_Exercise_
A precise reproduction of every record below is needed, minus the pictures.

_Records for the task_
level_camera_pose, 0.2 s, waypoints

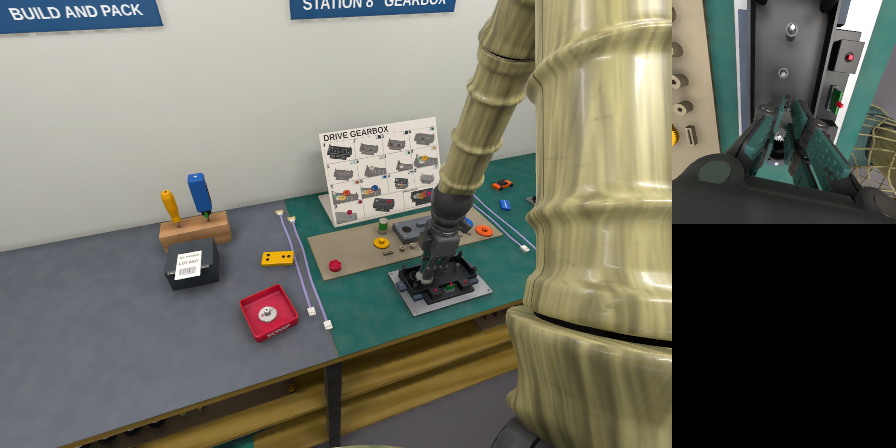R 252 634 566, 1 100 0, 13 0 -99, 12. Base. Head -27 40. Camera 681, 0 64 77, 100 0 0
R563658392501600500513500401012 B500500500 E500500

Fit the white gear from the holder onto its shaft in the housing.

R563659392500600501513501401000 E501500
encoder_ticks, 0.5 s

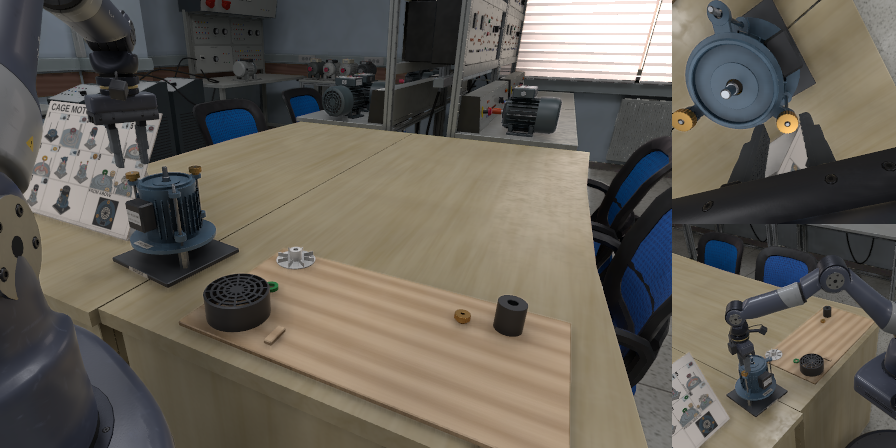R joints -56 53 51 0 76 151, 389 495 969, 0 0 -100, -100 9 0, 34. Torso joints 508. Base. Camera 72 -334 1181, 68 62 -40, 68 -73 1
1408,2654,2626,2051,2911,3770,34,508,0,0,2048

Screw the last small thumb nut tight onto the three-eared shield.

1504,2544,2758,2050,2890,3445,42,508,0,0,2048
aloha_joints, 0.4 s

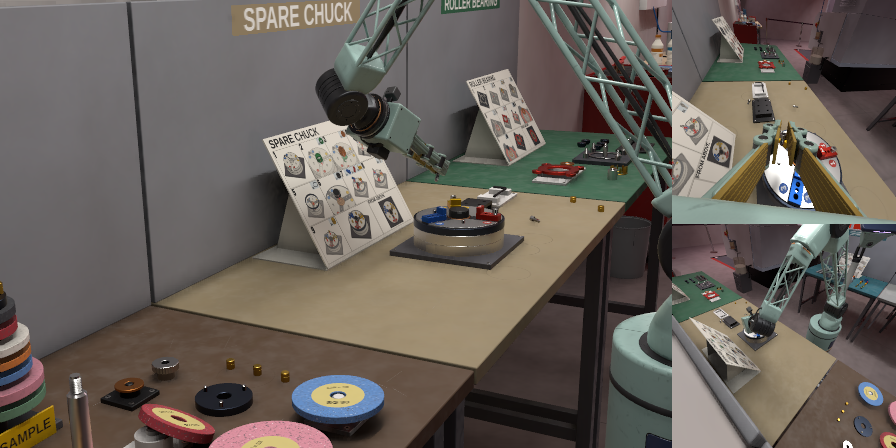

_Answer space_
level_camera_pose, 0.2 s, waypoints

R 252 634 566, 1 100 0, 13 0 -99, 12. Base. Head -27 40. Camera 681, 0 64 77, 100 0 0
R563658392501600500513500401012 B500500500 E500500

Fit the white gear from the holder onto its shaft in the housing.

R563659392500600501513501401000 E501500
encoder_ticks, 0.5 s

R joints -56 53 51 0 76 151, 389 495 969, 0 0 -100, -100 9 0, 34. Torso joints 508. Base. Camera 72 -334 1181, 68 62 -40, 68 -73 1
1408,2654,2626,2051,2911,3770,34,508,0,0,2048

Screw the last small thumb nut tight onto the three-eared shield.

1504,2544,2758,2050,2890,3445,42,508,0,0,2048
aloha_joints, 0.4 s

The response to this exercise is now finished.